Sunil Mohan, a Bengaluru-based researcher and member of the transgender community, points out that while ‘persons’ technically includes the transgender community, it is only on paper.

“It’s true that a person can be interpreted to be a transgender person also. But it doesn’t happen in a lay person’s imagination. That is why we need to be included in the legislation specifically to bring the community into the public’s consciousness. You need to remind them that there is another community that exists and which they cannot keep ignoring,” he asserts.

He concedes however that you cannot include a word or clause and change the society’s perception. However, looking for social change before making a law or vice versa is like a chicken and egg chase. “You have to start somewhere. People need to be reminded that we exist and we also need the same things to sustain ourselves,” he says.
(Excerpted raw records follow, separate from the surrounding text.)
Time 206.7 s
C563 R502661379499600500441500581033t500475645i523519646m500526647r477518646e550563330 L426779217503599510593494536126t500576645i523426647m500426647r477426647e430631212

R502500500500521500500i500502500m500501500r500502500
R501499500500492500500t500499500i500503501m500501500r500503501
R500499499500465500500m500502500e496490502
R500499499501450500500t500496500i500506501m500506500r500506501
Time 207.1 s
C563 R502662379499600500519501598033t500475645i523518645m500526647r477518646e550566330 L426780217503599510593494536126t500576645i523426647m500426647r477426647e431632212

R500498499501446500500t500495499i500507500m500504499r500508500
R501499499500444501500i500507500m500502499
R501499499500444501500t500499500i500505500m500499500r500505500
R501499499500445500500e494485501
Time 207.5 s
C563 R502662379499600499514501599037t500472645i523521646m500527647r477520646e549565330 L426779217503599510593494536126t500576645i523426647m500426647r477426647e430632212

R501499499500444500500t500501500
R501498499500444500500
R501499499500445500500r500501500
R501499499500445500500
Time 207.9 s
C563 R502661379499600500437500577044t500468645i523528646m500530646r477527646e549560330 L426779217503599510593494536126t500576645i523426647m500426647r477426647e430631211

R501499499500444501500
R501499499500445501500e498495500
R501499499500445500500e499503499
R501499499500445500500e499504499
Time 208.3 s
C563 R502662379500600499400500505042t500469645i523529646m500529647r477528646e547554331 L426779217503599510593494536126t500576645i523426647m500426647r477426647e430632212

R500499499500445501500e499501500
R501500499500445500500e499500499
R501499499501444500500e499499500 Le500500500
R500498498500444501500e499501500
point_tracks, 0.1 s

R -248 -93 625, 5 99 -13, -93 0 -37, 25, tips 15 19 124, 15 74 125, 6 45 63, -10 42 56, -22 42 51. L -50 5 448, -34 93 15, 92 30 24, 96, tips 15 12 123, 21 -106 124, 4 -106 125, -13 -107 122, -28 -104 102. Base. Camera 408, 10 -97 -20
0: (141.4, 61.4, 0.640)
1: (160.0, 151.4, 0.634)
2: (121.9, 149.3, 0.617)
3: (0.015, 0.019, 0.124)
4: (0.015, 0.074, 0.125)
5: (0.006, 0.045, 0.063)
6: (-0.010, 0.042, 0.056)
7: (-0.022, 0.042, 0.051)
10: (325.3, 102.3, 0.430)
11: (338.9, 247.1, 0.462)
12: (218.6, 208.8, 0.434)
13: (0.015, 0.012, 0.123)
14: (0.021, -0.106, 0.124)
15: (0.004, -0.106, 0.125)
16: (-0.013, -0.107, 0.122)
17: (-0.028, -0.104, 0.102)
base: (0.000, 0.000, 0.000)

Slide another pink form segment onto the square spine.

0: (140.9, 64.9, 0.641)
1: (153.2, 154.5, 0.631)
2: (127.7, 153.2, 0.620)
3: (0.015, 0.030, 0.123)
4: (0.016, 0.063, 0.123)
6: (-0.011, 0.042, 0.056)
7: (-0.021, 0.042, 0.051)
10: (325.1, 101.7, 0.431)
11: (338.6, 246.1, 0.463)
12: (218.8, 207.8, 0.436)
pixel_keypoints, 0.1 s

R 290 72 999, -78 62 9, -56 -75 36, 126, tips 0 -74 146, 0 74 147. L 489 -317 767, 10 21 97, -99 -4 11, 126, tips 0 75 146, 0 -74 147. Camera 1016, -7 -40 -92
Christy Raj, a Bengaluru-based trans man, says that because people’s imagination of others like them doesn’t extend to the trans community, the protection of Wages Code Bill may not extend to them at all. “People from the community anyway do not get jobs. If we aren’t mentioned in the Bill also, the pretext for not giving us fair wages, or employment becomes - ‘here it says ‘person’, not third gender’,” he argues.

While many trans persons and activists have argued for the need of visibility, Bittu Karthik, a scientist and transgender rights activist argues that not all members of the community are after visibility. He agrees with the others however, that a law which names transgender persons will be immensely helpful to the community.

“On one hand, it is good that the government considers us a part of the ‘people’ which the law can protect. But it isn’t as important to have a law which subsumes trans persons in ‘persons’ as it is to have specific laws that recognise the discrimination trans people face in terms of accessing jobs with specific remedies,” Bittu argues.

He states further that in the Indian context, many in the transgender community simply want to be identified as a man or a woman. However, the pressure for trans persons to identify as transgender has been mounting, and is an influence of the American conception LGBTQI+ rights movement, Bittu points out. “Several trans people in the Indian context have used invisibility as a survival strategy,” he says.

He adds that the rights and safeguards which extend to women in the workplace must also extend to transgender persons. “Like women can avail maternity rights, trans people should also be able to avail some time off where they can take leave and undergo a gender affirmation surgery if they so wish. Most of the time, trans persons - the few who have access to jobs - are fired when they want to go for their surgery,” Bittu says.

In such a context then, he asserts, there is a need to recognise the specific grounds on which transgender persons tend to be denied jobs, fair wages or face sexual harassment at the workplace. “Very few trans people have jobs even in the informal sector. So, it is important to name the forms of discrimination which keep them from accessing jobs, and penalise those who discriminate,” Bittu says.